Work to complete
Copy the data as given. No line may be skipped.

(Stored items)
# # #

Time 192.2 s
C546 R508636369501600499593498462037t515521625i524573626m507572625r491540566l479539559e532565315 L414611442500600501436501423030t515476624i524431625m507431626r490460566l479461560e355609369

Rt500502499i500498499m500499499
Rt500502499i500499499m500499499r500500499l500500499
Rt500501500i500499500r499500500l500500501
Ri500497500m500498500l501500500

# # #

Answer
Time 192.2 s
C546 R508636369501600499593498462037t515521625i524573626m507572625r491540566l479539559e532565315 L414611442500600501436501423030t515476624i524431625m507431626r490460566l479461560e355609369

Rt500502499i500498499m500499499
Rt500502499i500499499m500499499r500500499l500500499
Rt500501500i500499500r499500500l500500501
Ri500497500m500498500l501500500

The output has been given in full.